他們無法理解為何最後的走向變成兩個情敵被成全的局面,當下無言外又有點難過。 原來高下立判的狀況,自始至終都不曾存在。當情勢又慢慢轉變成當初互不相讓的氣氛、兩人又要開始劍拔弩張的爭辯和推諉的時候,
「你們做了嗎.....」聰幽幽的一句話讓兩人停了下來,看著他們的反應、聰大致也明白了
「只有一次」 健人小聲的回答
「我真的只喜歡妳」勝利忙著辯解
氣氛死寂了一陣———
「我啊,ㄧ直覺得很對不起你們」聰盯著地板說著
「這週還以為我自己很成熟厲害,做了個了不起的決定....」
「搞什麼啊....」
就算再怎麼不甘心,最後還是達成共同擁有聰的共識,畢竟誰都不想退讓而聰也無法放下誰。
所以他說,他和健人都太惡趣味、都太喜歡聰。
自私的強迫著聰停留在這關係裡
他依舊是最喜歡最愛護聰的勝利,試圖以佔有的痕跡來證明。 她依然是最疼愛照顧聰的學姊,疼愛到就算勝利吃醋不滿、聰還是會在她懷裡撒嬌依賴。

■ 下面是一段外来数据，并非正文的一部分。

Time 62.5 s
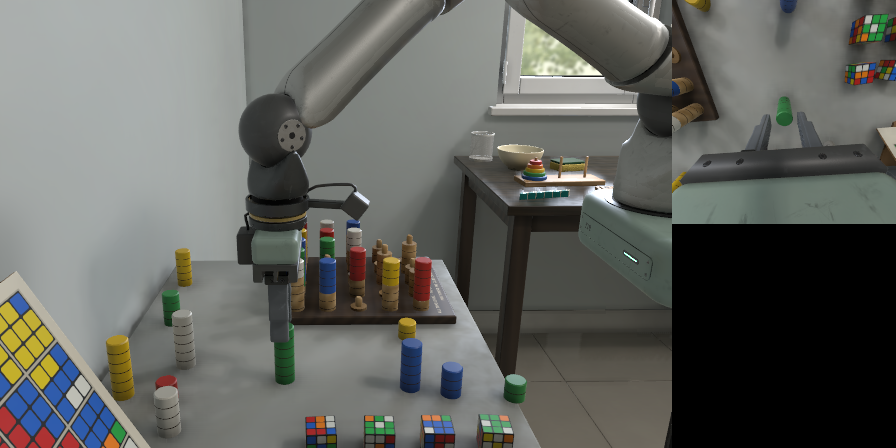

誰都不想退讓,但更怕聰誰也無法放下、乾脆雙方都捨棄。
說到底也只是因嫉妒而彼此互相利用著試探聰。 對外時,戰略性盟友罷了。
健人膩在她的頸肩蹭著,霸道地圈著聰在她懷裡作畫。 聰被干擾到對勝利的方向用眼神求救,健人直接擋起聰的視線、強迫人看回圖紙上。 勝利有點不樂意也沒辦法。 聰永遠平等的喜歡著兩個人。 但比起第三者在時的不專心外,會更專注在創作之上。
可愛的聰、可憐的聰
或許他和健人是一樣的吧。
因為是聰所以愛憐。 曾經惡趣味的共感讓他們過份地去逼迫、佔有、享受聰所有的不安和不自在。
可聰就是聰,最後還是他們學會了妥協和退讓
一起獨佔她的眼淚、喜悅和甜美。
所以聰的世界只需要姐姐和勝利就夠了
其他以外的哥哥或弟弟,都給我們滾一邊去。